Originally Posted by Stabbey

There's only one dimension-traveling imp as far as I know, so it's an exaggeration to say "every imp" has access to another dimension.


There are plenty of glaring contradictions, so much so in Divinity 2 that I suspected that Larian didn't get anyone to actually play through Divine Divinity before tossing in references to it.

Zixzax-the-Almost-Wise is completely different, different appearance, different skin tone, different reason for his name, and he claims that the Divine stole HIS teleporter stones, when one was in a locked room in the Aleroth catacombs and the other was in Lanilor's closet. Zizzax was the one who stole them from the Divine - and returned them later without ever making a claim of ownership.

The Engineer in Divine Divinity didn't come across to me as a millenium-old supernatural robot, but apparently he was.

Thelyron Hashnitor's journals gave the impression that he was alive when he made a deal with Mardaneus and was only dead for a decade or so, but Behrlihn says he spent "a long undead life" in search of chaos magic.

There are others, but I'd have to look them up.


Each game adds and subtracts entire sentient species that were never referenced before (and/or are missing entirely after). The Divinity universe doesn't "play fast and loose" with the lore, each game seems to have different lore which is all piled up into a disorganized heap.

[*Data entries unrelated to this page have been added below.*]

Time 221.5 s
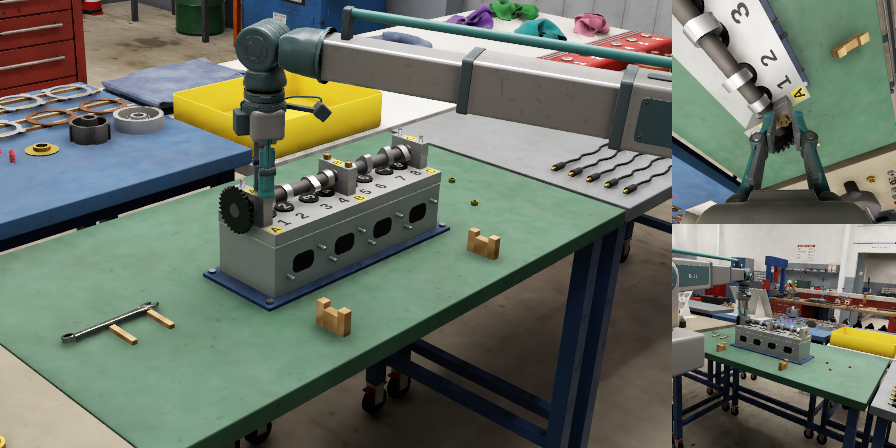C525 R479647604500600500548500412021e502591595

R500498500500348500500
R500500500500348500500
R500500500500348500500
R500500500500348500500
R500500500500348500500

Well, heck, NOTHING looks or sounds the same between Divinity and Divinity 2. In that single respect I'd say your standards are way too high in what constitutes a glaring contradiction.

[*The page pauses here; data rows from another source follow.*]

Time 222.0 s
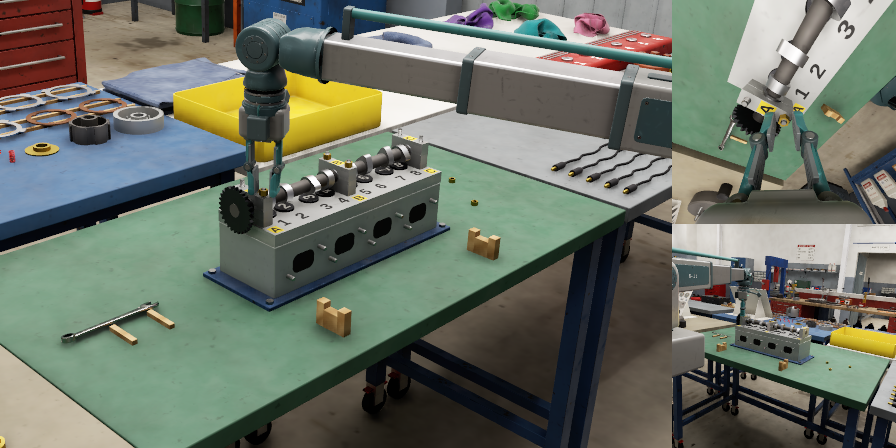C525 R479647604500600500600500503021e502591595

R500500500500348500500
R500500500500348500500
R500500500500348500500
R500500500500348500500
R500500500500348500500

Now, about the imps...mine was an either/or statement. Not many are actively traveling, true. Zixzax is. Zaknadrix and Antx have/are in the magic sphere that gives entry to the Arakand universe. The imps that assault you just after becoming the Divine One disappear by doing a backflip into thin air.

I'm not sure they have a homeland because everywhere they are, they seem to be there as intruders or exiles. There's the imp village on Nemesis. The ancient castle in the Dark Forest. The hordes in the Wastelands. And then there's the really old PR material from before Divinity's release:

"The little devils have mysterious origins, with nobody knowing exactly where they came from. Theories range from the Imps existing as magical beings, to being experiments gone horribly wrong, to being former inhabitants of the fairy lands, expelled for their obnoxious behavior. None of these theories is really verifiable, however, since Imps have a particularly unpleasant disposition."

The rest I won't comment on, because, apparently, it's the subject of other threads.